By author, date, other characteristics. And above all, source — which would be a good thing for citations and acknowledgements.
Weighted source texts (for Markov chaining)
I’ve been staring at Edde Addad’s jGnoetry. Not only do I want to integrate some sort of re-processeable template (?) system, weighted texts is a desirable element. I’m constantly irritated by trying to combine two texts — say, Manual Of Egyptian Archaeology And Guide To The Study Of Antiquities In Egypt and a script for The Wizard of Oz or 1975 Apocalypse Now Workprint, only to find that almost everything is Egyptian due to the massive size of the source. If I could indicate that the Egyptian text, regardless of length should only be considered 30% of the time, I’d be much happier. Currently, I can dump in multiple copies of one text, but that’s a nuisance.
Selectable output as re-processable template
As mentioned, jGnoetry has made me want to be able to keep some words|tokens, but regenerate everything else.

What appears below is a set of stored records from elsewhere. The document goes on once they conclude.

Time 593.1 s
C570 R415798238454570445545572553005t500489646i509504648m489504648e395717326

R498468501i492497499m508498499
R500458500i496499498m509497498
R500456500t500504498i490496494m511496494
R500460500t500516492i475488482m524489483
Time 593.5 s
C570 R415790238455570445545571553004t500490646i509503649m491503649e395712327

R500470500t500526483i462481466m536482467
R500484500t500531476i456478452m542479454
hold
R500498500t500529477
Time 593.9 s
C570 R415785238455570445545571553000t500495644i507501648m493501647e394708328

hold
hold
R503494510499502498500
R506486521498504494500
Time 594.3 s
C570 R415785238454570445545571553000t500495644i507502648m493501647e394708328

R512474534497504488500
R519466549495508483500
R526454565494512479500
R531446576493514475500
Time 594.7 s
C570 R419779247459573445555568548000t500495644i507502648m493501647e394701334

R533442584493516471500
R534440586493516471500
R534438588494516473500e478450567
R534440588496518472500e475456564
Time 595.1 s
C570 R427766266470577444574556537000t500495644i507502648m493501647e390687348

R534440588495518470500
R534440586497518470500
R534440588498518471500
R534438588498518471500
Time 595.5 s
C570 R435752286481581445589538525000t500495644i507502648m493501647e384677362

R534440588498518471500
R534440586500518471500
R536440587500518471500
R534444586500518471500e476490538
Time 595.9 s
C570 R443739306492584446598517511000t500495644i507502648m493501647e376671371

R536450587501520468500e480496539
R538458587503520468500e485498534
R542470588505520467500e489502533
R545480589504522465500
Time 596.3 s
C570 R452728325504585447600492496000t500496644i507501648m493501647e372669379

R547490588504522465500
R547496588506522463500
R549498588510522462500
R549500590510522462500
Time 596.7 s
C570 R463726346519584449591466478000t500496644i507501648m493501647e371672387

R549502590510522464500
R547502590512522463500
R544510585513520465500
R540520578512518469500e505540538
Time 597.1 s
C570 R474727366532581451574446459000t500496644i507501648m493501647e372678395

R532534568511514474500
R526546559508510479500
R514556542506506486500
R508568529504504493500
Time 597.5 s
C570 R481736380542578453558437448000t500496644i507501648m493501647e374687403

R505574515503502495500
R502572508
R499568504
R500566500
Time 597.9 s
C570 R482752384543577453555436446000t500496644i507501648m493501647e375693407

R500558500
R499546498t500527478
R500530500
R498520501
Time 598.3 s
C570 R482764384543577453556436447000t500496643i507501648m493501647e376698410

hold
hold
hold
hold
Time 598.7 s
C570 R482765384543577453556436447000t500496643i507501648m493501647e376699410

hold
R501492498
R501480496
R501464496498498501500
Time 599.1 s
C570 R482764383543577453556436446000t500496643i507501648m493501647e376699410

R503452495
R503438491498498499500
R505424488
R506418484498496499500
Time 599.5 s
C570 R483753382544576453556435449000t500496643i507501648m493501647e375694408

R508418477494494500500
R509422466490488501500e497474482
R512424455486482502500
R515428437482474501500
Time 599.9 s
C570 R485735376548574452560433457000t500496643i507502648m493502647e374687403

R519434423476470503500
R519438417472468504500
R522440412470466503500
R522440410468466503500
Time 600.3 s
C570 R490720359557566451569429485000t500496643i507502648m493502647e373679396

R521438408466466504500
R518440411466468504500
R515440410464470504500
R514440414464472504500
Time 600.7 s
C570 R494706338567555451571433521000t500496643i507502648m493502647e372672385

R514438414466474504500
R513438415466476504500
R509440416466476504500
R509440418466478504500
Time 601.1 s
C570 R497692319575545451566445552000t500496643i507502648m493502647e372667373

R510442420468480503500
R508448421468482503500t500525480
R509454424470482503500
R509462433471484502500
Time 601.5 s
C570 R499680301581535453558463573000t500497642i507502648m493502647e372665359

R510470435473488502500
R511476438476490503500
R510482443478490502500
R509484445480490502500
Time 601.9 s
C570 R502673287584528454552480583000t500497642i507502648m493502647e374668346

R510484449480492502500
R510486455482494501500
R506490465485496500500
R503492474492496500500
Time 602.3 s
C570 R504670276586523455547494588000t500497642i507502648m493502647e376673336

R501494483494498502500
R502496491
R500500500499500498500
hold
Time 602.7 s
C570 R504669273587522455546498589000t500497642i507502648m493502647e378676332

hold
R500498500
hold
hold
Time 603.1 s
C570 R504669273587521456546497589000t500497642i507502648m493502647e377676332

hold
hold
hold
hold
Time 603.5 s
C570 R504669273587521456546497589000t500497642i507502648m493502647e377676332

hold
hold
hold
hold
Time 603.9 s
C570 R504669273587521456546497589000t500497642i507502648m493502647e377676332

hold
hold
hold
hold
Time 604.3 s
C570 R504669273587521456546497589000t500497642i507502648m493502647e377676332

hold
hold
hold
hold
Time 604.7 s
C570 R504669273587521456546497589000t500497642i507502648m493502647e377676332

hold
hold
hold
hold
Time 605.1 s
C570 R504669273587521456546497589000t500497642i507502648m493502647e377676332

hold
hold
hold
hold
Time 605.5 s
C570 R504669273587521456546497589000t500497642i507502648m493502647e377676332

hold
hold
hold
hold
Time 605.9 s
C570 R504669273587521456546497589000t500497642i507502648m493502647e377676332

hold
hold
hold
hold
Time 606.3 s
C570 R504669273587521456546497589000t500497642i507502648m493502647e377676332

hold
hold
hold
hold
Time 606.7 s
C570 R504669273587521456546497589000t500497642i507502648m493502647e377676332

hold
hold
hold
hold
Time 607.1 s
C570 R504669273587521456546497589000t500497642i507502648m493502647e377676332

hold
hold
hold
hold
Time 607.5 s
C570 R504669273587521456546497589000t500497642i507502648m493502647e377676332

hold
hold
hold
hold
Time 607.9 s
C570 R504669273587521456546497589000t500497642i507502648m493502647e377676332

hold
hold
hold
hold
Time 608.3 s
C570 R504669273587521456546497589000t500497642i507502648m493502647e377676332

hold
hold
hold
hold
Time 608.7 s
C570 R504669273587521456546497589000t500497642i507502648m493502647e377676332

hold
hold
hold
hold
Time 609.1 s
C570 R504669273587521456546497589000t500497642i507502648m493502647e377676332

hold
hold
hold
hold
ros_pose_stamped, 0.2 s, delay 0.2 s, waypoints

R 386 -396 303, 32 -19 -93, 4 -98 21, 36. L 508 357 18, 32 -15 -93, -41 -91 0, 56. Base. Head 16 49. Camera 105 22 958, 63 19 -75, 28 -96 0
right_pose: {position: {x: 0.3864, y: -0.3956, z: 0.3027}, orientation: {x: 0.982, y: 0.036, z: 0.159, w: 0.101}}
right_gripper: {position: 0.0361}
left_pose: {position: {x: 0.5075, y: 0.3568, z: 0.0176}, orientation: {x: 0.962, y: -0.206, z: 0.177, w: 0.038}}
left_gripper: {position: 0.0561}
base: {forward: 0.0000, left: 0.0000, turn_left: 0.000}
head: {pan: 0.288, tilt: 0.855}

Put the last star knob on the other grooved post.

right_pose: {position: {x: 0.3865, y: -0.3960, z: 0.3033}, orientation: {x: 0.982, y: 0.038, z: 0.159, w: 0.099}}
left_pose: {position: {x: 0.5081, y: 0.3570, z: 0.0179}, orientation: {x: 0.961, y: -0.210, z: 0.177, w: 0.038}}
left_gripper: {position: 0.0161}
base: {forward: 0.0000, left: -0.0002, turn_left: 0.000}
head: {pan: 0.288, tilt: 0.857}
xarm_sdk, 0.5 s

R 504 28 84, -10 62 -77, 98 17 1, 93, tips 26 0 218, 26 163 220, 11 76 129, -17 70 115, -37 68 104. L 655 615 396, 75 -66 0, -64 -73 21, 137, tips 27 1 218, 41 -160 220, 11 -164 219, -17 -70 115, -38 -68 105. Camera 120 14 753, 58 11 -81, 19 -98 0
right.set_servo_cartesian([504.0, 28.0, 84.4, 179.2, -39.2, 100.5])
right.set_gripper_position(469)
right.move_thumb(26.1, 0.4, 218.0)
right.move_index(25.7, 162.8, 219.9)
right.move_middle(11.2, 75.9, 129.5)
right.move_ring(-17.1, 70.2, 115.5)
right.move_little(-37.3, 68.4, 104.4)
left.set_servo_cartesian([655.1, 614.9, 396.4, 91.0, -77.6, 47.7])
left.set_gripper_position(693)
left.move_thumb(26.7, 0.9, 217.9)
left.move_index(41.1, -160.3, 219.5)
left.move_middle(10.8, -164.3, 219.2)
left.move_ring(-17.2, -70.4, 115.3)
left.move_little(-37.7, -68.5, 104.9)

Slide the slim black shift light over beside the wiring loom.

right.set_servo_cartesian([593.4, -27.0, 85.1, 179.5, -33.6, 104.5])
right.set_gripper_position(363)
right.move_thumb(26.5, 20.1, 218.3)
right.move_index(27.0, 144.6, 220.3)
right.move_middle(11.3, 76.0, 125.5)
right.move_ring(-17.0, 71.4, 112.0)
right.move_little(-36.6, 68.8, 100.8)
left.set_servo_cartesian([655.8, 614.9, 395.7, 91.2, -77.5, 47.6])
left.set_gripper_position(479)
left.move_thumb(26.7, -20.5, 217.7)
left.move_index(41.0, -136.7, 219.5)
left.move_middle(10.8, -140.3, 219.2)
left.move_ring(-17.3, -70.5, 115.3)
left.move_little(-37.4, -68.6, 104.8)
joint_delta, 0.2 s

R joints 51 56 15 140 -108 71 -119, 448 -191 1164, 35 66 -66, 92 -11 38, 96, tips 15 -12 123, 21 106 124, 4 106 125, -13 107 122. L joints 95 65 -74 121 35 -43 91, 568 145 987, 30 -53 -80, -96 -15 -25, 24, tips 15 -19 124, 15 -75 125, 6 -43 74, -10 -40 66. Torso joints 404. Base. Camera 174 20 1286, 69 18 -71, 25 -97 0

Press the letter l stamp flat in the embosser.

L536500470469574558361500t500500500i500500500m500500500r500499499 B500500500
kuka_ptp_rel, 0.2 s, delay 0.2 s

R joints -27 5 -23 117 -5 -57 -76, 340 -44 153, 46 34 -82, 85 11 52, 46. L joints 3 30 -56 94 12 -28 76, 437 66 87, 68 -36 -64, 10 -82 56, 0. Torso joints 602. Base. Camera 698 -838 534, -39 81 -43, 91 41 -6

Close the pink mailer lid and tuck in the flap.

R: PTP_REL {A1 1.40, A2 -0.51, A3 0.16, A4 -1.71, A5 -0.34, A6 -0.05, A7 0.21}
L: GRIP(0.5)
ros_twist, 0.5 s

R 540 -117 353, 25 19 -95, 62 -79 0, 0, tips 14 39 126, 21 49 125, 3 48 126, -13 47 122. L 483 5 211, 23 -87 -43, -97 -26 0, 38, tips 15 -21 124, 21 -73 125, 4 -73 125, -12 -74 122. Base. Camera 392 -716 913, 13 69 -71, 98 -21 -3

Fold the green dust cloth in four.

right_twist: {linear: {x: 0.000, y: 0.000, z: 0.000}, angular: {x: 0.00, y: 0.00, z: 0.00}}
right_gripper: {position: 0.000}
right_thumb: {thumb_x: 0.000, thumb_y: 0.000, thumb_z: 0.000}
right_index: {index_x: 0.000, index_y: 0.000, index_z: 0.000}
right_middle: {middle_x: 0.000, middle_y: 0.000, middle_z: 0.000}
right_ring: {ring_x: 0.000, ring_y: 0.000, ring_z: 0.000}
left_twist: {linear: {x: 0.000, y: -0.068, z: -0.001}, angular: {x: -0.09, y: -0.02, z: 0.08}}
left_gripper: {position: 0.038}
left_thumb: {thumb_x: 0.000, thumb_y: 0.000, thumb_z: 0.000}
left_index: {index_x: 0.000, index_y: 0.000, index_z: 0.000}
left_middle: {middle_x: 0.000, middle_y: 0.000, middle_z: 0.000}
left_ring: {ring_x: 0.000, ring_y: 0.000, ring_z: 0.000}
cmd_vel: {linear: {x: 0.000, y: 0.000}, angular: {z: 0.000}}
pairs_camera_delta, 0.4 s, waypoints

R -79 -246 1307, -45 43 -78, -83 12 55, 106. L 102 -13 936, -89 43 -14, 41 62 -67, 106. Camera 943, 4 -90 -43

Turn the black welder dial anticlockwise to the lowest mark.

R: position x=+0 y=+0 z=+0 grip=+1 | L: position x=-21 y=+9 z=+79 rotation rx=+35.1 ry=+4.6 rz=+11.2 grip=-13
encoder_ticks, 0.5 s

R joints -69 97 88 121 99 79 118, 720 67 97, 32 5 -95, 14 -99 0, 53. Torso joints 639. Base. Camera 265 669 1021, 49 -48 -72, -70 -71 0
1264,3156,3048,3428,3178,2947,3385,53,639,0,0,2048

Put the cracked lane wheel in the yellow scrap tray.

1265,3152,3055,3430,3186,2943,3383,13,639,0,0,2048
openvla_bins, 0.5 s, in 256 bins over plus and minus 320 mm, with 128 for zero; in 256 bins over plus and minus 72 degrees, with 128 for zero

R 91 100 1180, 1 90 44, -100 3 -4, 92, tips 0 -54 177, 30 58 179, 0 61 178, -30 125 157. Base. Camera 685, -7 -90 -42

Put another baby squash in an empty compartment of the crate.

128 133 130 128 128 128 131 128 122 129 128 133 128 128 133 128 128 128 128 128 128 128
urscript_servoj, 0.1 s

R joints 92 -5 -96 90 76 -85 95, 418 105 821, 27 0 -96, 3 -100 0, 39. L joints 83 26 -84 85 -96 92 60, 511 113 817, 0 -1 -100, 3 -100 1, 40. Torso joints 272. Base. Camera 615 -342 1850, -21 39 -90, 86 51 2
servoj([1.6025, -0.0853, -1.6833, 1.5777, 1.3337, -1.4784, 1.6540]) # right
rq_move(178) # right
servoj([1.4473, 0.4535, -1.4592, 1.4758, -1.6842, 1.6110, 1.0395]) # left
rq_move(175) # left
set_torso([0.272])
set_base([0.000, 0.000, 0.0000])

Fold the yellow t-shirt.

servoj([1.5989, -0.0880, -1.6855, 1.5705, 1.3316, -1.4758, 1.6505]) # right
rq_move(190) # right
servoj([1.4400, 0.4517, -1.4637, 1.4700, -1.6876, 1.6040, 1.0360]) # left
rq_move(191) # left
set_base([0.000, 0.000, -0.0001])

Not just for markov chaining, however — being able to select any arbitrary rule and apply it to a block of text would be great. This would move the UI to a real alt-text-editor tool. Probably would need a rule-toolbar. Or easy way to select (and edit-on-the-fly?) a given rule for application.
rework of the rule selection system
Too many clicks to get to where I want to edit something.
(Assignable) hot-keys is one-option. A serious re-thinking of the rule-selection GUI is a must.